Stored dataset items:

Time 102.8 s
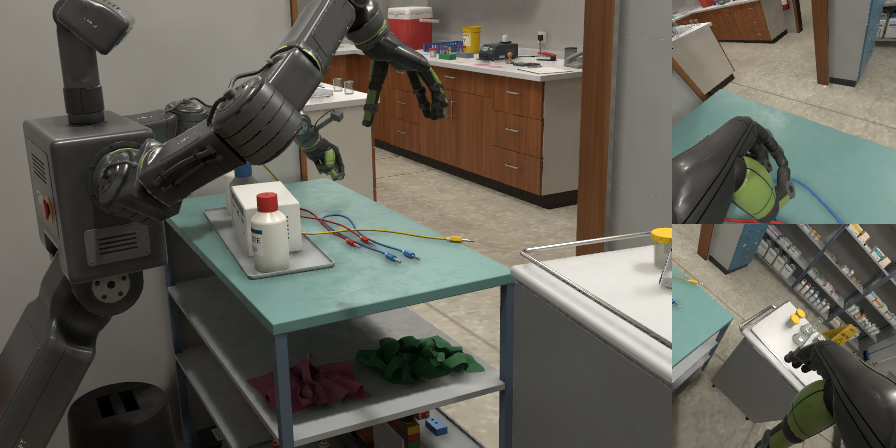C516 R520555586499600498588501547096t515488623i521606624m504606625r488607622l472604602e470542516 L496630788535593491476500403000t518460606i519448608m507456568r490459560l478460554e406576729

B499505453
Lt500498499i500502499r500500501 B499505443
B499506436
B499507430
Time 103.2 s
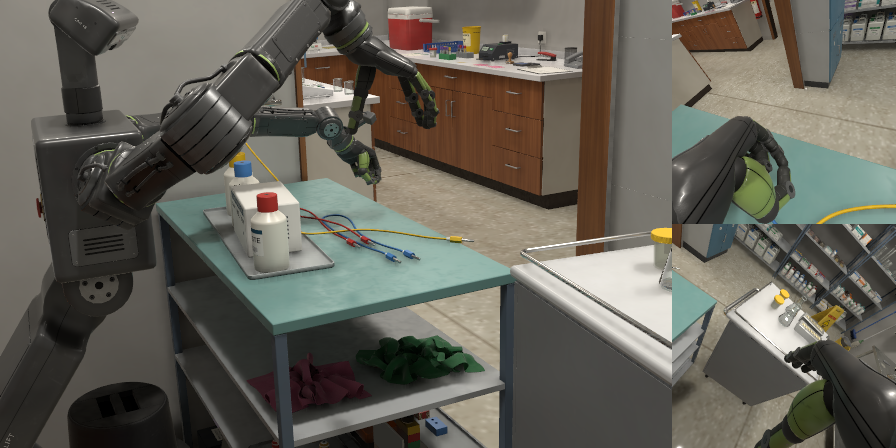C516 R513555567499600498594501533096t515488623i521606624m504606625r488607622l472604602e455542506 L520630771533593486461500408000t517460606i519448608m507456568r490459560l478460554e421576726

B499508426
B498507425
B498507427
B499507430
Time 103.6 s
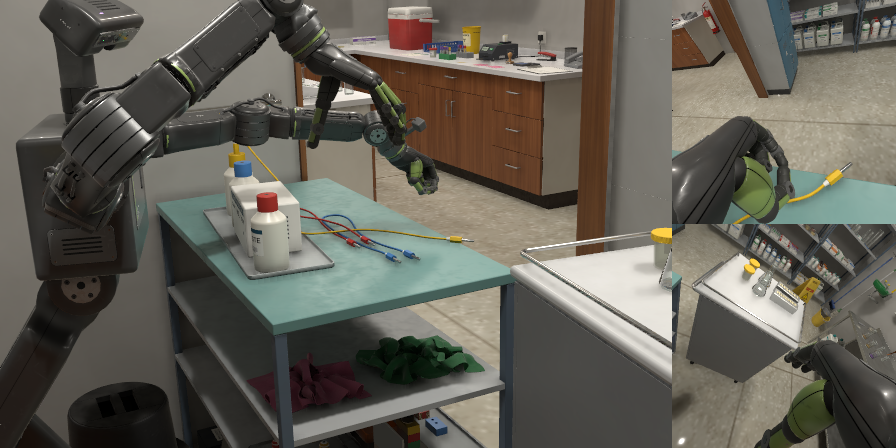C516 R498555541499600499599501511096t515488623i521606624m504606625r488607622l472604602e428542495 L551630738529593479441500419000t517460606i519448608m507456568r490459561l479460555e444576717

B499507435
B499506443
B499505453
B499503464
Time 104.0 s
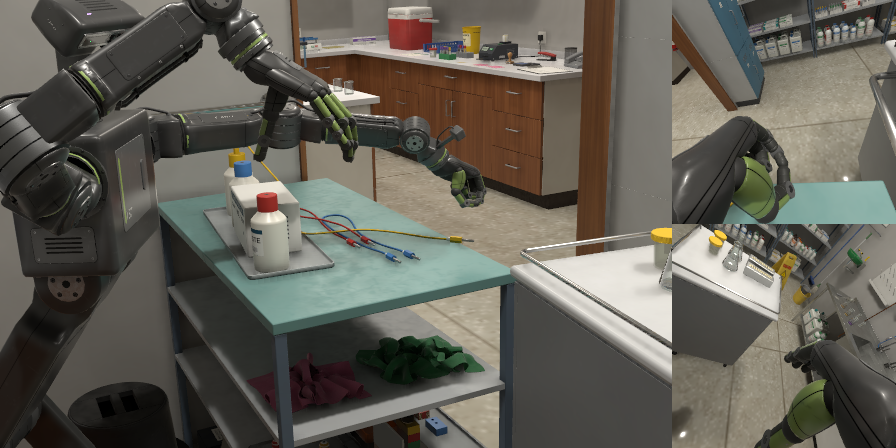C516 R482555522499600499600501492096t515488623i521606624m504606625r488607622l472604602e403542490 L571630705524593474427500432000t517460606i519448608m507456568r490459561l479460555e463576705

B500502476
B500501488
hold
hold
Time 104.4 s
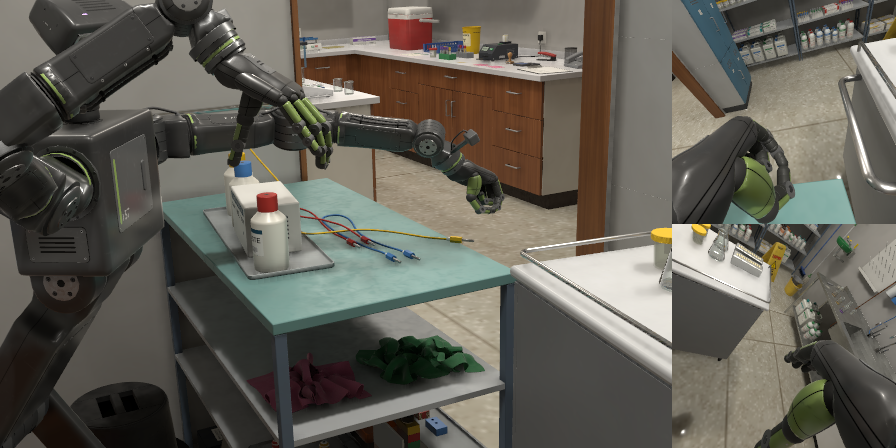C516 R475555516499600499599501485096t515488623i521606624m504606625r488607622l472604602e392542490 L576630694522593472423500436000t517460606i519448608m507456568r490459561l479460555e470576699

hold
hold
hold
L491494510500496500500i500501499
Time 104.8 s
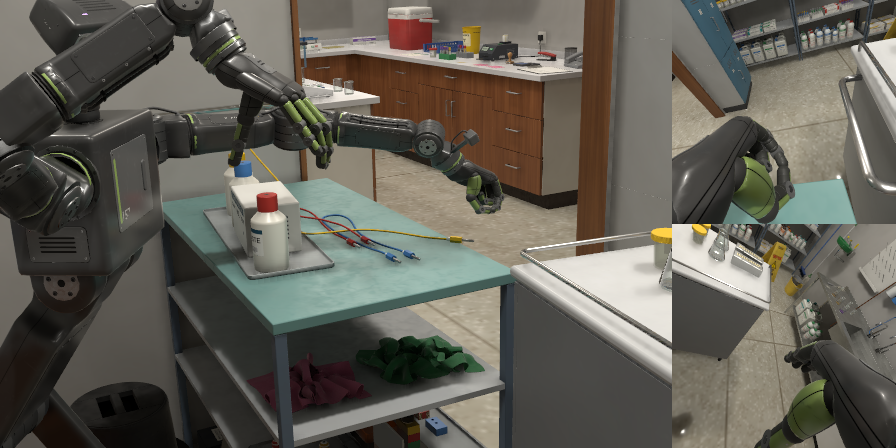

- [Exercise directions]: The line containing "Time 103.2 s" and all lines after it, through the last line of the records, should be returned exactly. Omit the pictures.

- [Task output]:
Time 103.2 s
C516 R513555567499600498594501533096t515488623i521606624m504606625r488607622l472604602e455542506 L520630771533593486461500408000t517460606i519448608m507456568r490459560l478460554e421576726

B499508426
B498507425
B498507427
B499507430
Time 103.6 s
C516 R498555541499600499599501511096t515488623i521606624m504606625r488607622l472604602e428542495 L551630738529593479441500419000t517460606i519448608m507456568r490459561l479460555e444576717

B499507435
B499506443
B499505453
B499503464
Time 104.0 s
C516 R482555522499600499600501492096t515488623i521606624m504606625r488607622l472604602e403542490 L571630705524593474427500432000t517460606i519448608m507456568r490459561l479460555e463576705

B500502476
B500501488
hold
hold
Time 104.4 s
C516 R475555516499600499599501485096t515488623i521606624m504606625r488607622l472604602e392542490 L576630694522593472423500436000t517460606i519448608m507456568r490459561l479460555e470576699

hold
hold
hold
L491494510500496500500i500501499
Time 104.8 s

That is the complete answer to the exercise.